Workshop 12th March: writing a field guide to predictive methods in ecology

Badger culls, fishing quotas, global warming and freakish weather. All things which have been in the news recently; and all things which require computer models to make predictions to inform decision making.

If we take the badger cull, there has been huge criticism over whether the cull will work. Targets indicated that Gloucestershire badger populations needed to be cut by 70%, otherwise TB could be spread more than if there was no cull. Apparently only 708 badgers were killed, an estimated 30% of the population (does this mean there are only 2360 badgers in Gloucestershire?).

Is it practically possible to provide more certainty about population numbers, effective cull percentages and even whether badger culls will work?

Perhaps using modern computational methods will help.

For example, fishing quotas (or at least the scientific targets, before the politicians become involved) largely rely on estimations of population size derived from accounting methods, developed many decades ago. If a fish species typically lives five years, and you estimate the number of each age group caught each year, then you can work backwards to estimate the population size five years ago. These methods, however, don’t consider biological effects such as competition and predation from other fish, because these mathematical parameters are hard to define (some methods do, and are based on repeated sampling of fish stomach contents to find out what they eat).

However, given most fish eat things which generally fit into their mouths, a computational approach, perhaps involving an agent-based model where fish move around randomly interacting with other fish, and consuming smaller ones, may give a good indication of predation rates?

Of course, scaling up an individual-based model to predict species interactions in the North Sea fish stocks is a massive task involving huge amounts of computing time, and even so, without an accurate knowledge of how fish behave, may prove much less accurate than the simple accounting methods currently used.

The key is, different predictive models do different things.

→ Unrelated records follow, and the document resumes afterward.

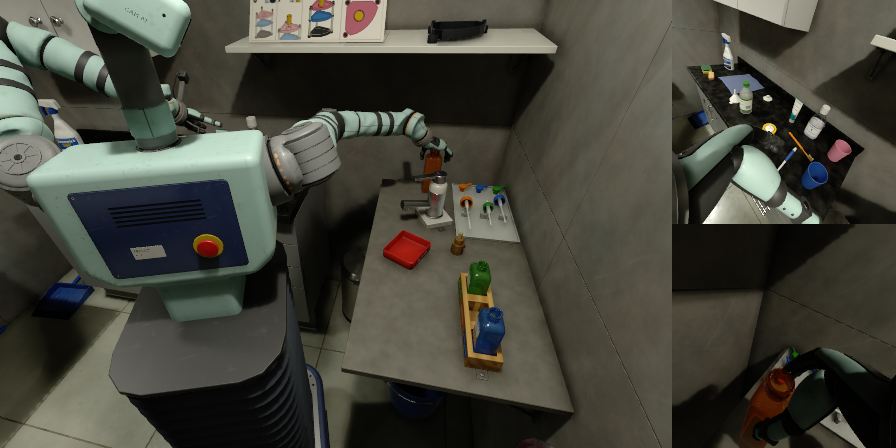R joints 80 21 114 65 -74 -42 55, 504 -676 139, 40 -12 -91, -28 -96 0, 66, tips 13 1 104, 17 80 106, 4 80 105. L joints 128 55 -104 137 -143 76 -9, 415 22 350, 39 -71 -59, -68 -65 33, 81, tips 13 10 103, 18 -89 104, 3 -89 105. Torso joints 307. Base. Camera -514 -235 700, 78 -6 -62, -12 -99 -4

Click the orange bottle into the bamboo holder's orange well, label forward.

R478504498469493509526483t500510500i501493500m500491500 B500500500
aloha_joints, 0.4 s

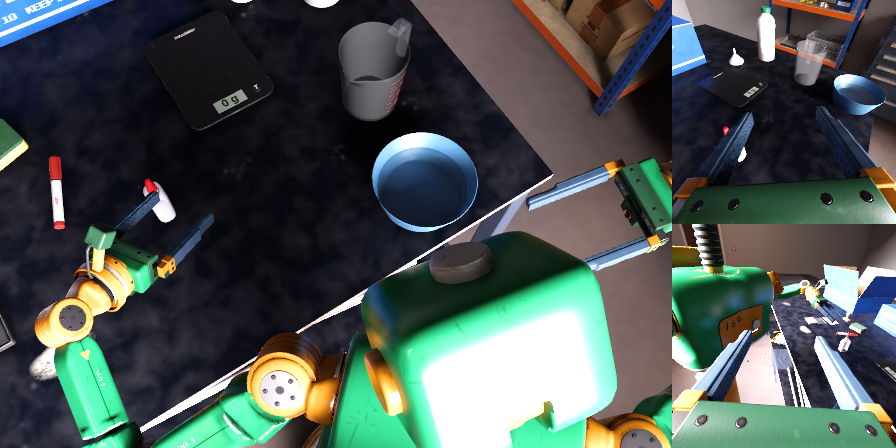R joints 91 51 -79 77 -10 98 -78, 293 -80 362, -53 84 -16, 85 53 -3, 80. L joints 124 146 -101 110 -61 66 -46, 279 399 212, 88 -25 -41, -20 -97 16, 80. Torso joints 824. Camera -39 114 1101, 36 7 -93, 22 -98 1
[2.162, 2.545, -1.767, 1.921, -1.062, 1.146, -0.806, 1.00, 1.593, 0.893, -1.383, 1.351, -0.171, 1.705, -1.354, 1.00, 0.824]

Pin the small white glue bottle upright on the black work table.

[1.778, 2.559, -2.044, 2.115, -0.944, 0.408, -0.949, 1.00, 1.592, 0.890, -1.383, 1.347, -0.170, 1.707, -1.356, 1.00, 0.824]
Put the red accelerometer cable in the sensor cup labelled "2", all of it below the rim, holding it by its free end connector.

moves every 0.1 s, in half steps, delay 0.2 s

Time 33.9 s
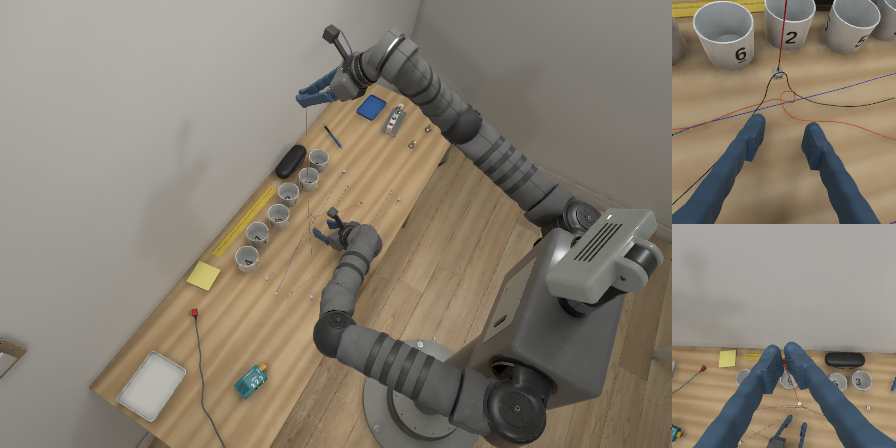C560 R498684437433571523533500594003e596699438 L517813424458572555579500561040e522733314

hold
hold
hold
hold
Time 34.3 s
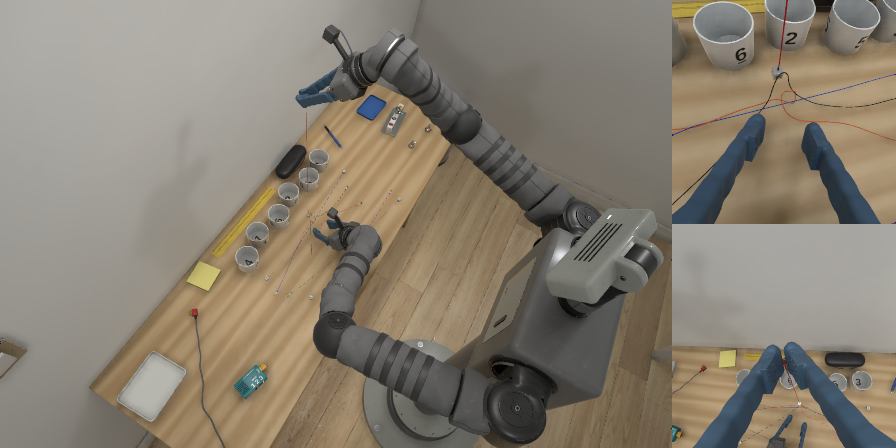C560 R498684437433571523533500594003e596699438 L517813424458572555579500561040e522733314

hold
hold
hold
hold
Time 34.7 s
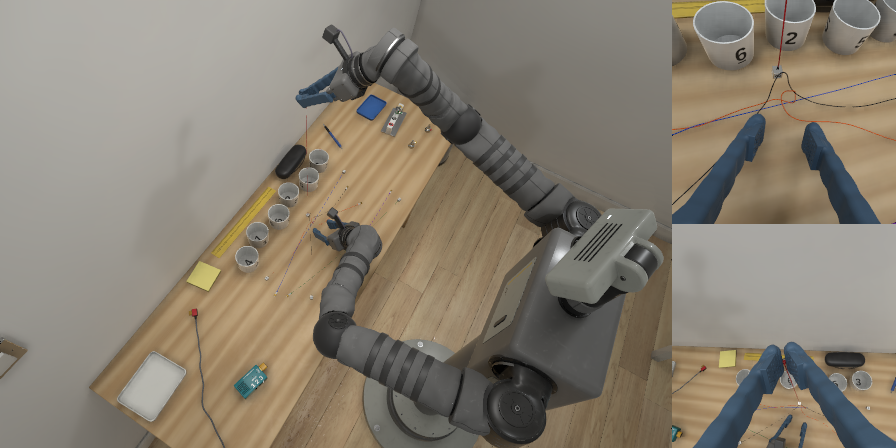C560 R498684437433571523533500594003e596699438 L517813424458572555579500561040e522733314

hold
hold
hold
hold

They may be able to provide parameter estimates, but not predict population change; or they may provide good short-term predictions but not long-term; or excellent temporal predictions but with no spatial information.

So how do you know what to choose?


That question is the focus of a workshop to take place at Microsoft Research (Cambridge) on Wednesday 12th March. We want scientists involved in predictive ecology to attend, and to give an honest critique of their methods. What are the advantages? What are the disadvantages and the limitations of these approaches? We’d also like the end users to attend, whether you are policy makers, conservationists or industry based. What do you need from predictive ecology? The aim of the workshop will be to develop an honest ‘field-guide’ to predictive methods in ecology. This will make it easier for people to identify suitable methods for particular problems, know the benefits of particular methods and their pitfalls, and make it much easier to know how such predictions stack up against end user requirements for these predictions.